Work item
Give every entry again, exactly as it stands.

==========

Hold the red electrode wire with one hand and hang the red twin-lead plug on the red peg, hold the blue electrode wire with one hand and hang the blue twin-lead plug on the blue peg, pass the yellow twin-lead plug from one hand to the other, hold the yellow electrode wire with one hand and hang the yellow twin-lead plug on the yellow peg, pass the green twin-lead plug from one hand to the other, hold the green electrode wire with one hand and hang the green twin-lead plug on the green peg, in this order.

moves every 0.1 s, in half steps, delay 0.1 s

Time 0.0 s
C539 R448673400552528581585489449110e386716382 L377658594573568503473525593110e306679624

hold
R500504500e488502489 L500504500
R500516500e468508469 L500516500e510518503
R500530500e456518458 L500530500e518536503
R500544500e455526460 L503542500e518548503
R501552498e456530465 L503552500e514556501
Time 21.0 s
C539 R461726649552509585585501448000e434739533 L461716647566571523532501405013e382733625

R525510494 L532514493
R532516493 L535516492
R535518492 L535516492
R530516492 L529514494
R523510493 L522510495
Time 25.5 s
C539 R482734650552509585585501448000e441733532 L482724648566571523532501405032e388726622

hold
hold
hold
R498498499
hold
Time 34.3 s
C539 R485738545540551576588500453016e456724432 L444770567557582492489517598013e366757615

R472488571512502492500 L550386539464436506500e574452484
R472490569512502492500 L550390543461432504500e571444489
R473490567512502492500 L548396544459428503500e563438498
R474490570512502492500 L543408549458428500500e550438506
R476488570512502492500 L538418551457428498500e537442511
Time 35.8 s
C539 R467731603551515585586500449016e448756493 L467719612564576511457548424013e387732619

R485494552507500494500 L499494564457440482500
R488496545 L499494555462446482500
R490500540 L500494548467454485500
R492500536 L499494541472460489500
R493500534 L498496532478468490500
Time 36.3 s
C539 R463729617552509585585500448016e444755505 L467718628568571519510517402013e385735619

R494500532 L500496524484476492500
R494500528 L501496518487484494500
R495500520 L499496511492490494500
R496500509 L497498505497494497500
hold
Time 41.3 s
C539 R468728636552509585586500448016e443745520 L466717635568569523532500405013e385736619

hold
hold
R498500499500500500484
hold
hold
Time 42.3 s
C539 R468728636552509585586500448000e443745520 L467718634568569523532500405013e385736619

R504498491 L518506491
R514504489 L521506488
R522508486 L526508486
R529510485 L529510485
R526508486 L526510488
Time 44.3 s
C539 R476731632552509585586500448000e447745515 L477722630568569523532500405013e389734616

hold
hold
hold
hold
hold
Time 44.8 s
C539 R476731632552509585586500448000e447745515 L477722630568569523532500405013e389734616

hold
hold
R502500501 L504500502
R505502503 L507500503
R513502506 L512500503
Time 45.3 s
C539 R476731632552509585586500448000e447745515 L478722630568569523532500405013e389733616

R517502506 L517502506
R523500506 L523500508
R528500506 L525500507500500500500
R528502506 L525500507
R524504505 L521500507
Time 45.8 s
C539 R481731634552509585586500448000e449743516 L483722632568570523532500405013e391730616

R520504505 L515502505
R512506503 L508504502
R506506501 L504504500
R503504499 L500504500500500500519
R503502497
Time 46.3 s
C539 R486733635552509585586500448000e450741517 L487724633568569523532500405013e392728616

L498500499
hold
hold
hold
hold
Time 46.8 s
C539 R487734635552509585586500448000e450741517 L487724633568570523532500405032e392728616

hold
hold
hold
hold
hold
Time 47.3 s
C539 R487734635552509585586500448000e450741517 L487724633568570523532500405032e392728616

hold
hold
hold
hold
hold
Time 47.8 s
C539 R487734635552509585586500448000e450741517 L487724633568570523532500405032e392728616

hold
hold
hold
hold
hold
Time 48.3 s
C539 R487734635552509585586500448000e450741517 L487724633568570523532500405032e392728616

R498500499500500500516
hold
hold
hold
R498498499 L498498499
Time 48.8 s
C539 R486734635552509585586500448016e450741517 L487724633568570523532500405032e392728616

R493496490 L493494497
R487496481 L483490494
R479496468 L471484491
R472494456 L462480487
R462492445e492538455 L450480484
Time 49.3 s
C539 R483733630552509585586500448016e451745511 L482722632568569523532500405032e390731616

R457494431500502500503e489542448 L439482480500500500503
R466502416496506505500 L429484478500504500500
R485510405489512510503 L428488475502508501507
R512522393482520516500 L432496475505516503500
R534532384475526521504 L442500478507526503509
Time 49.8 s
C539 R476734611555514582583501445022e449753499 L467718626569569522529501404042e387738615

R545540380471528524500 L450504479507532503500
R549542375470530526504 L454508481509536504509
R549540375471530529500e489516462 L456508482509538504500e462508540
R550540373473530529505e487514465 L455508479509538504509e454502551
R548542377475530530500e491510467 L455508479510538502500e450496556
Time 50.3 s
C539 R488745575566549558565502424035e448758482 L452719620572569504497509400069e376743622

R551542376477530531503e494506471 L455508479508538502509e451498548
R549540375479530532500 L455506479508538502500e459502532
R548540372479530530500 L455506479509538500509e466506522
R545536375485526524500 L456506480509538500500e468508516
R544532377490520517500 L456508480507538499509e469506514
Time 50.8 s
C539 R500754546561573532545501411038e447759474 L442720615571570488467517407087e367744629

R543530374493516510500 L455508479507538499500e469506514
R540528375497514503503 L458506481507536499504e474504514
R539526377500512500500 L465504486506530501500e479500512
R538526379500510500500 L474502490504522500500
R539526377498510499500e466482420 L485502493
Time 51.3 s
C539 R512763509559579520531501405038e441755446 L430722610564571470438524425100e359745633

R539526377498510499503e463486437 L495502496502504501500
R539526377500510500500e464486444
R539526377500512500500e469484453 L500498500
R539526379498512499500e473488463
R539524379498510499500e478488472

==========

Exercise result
Hold the red electrode wire with one hand and hang the red twin-lead plug on the red peg, hold the blue electrode wire with one hand and hang the blue twin-lead plug on the blue peg, pass the yellow twin-lead plug from one hand to the other, hold the yellow electrode wire with one hand and hang the yellow twin-lead plug on the yellow peg, pass the green twin-lead plug from one hand to the other, hold the green electrode wire with one hand and hang the green twin-lead plug on the green peg, in this order.

moves every 0.1 s, in half steps, delay 0.1 s

Time 0.0 s
C539 R448673400552528581585489449110e386716382 L377658594573568503473525593110e306679624

hold
R500504500e488502489 L500504500
R500516500e468508469 L500516500e510518503
R500530500e456518458 L500530500e518536503
R500544500e455526460 L503542500e518548503
R501552498e456530465 L503552500e514556501
Time 21.0 s
C539 R461726649552509585585501448000e434739533 L461716647566571523532501405013e382733625

R525510494 L532514493
R532516493 L535516492
R535518492 L535516492
R530516492 L529514494
R523510493 L522510495
Time 25.5 s
C539 R482734650552509585585501448000e441733532 L482724648566571523532501405032e388726622

hold
hold
hold
R498498499
hold
Time 34.3 s
C539 R485738545540551576588500453016e456724432 L444770567557582492489517598013e366757615

R472488571512502492500 L550386539464436506500e574452484
R472490569512502492500 L550390543461432504500e571444489
R473490567512502492500 L548396544459428503500e563438498
R474490570512502492500 L543408549458428500500e550438506
R476488570512502492500 L538418551457428498500e537442511
Time 35.8 s
C539 R467731603551515585586500449016e448756493 L467719612564576511457548424013e387732619

R485494552507500494500 L499494564457440482500
R488496545 L499494555462446482500
R490500540 L500494548467454485500
R492500536 L499494541472460489500
R493500534 L498496532478468490500
Time 36.3 s
C539 R463729617552509585585500448016e444755505 L467718628568571519510517402013e385735619

R494500532 L500496524484476492500
R494500528 L501496518487484494500
R495500520 L499496511492490494500
R496500509 L497498505497494497500
hold
Time 41.3 s
C539 R468728636552509585586500448016e443745520 L466717635568569523532500405013e385736619

hold
hold
R498500499500500500484
hold
hold
Time 42.3 s
C539 R468728636552509585586500448000e443745520 L467718634568569523532500405013e385736619

R504498491 L518506491
R514504489 L521506488
R522508486 L526508486
R529510485 L529510485
R526508486 L526510488
Time 44.3 s
C539 R476731632552509585586500448000e447745515 L477722630568569523532500405013e389734616

hold
hold
hold
hold
hold
Time 44.8 s
C539 R476731632552509585586500448000e447745515 L477722630568569523532500405013e389734616

hold
hold
R502500501 L504500502
R505502503 L507500503
R513502506 L512500503
Time 45.3 s
C539 R476731632552509585586500448000e447745515 L478722630568569523532500405013e389733616

R517502506 L517502506
R523500506 L523500508
R528500506 L525500507500500500500
R528502506 L525500507
R524504505 L521500507
Time 45.8 s
C539 R481731634552509585586500448000e449743516 L483722632568570523532500405013e391730616

R520504505 L515502505
R512506503 L508504502
R506506501 L504504500
R503504499 L500504500500500500519
R503502497
Time 46.3 s
C539 R486733635552509585586500448000e450741517 L487724633568569523532500405013e392728616

L498500499
hold
hold
hold
hold
Time 46.8 s
C539 R487734635552509585586500448000e450741517 L487724633568570523532500405032e392728616

hold
hold
hold
hold
hold
Time 47.3 s
C539 R487734635552509585586500448000e450741517 L487724633568570523532500405032e392728616

hold
hold
hold
hold
hold
Time 47.8 s
C539 R487734635552509585586500448000e450741517 L487724633568570523532500405032e392728616

hold
hold
hold
hold
hold
Time 48.3 s
C539 R487734635552509585586500448000e450741517 L487724633568570523532500405032e392728616

R498500499500500500516
hold
hold
hold
R498498499 L498498499
Time 48.8 s
C539 R486734635552509585586500448016e450741517 L487724633568570523532500405032e392728616

R493496490 L493494497
R487496481 L483490494
R479496468 L471484491
R472494456 L462480487
R462492445e492538455 L450480484
Time 49.3 s
C539 R483733630552509585586500448016e451745511 L482722632568569523532500405032e390731616

R457494431500502500503e489542448 L439482480500500500503
R466502416496506505500 L429484478500504500500
R485510405489512510503 L428488475502508501507
R512522393482520516500 L432496475505516503500
R534532384475526521504 L442500478507526503509
Time 49.8 s
C539 R476734611555514582583501445022e449753499 L467718626569569522529501404042e387738615

R545540380471528524500 L450504479507532503500
R549542375470530526504 L454508481509536504509
R549540375471530529500e489516462 L456508482509538504500e462508540
R550540373473530529505e487514465 L455508479509538504509e454502551
R548542377475530530500e491510467 L455508479510538502500e450496556
Time 50.3 s
C539 R488745575566549558565502424035e448758482 L452719620572569504497509400069e376743622

R551542376477530531503e494506471 L455508479508538502509e451498548
R549540375479530532500 L455506479508538502500e459502532
R548540372479530530500 L455506479509538500509e466506522
R545536375485526524500 L456506480509538500500e468508516
R544532377490520517500 L456508480507538499509e469506514
Time 50.8 s
C539 R500754546561573532545501411038e447759474 L442720615571570488467517407087e367744629

R543530374493516510500 L455508479507538499500e469506514
R540528375497514503503 L458506481507536499504e474504514
R539526377500512500500 L465504486506530501500e479500512
R538526379500510500500 L474502490504522500500
R539526377498510499500e466482420 L485502493
Time 51.3 s
C539 R512763509559579520531501405038e441755446 L430722610564571470438524425100e359745633

R539526377498510499503e463486437 L495502496502504501500
R539526377500510500500e464486444
R539526377500512500500e469484453 L500498500
R539526379498512499500e473488463
R539524379498510499500e478488472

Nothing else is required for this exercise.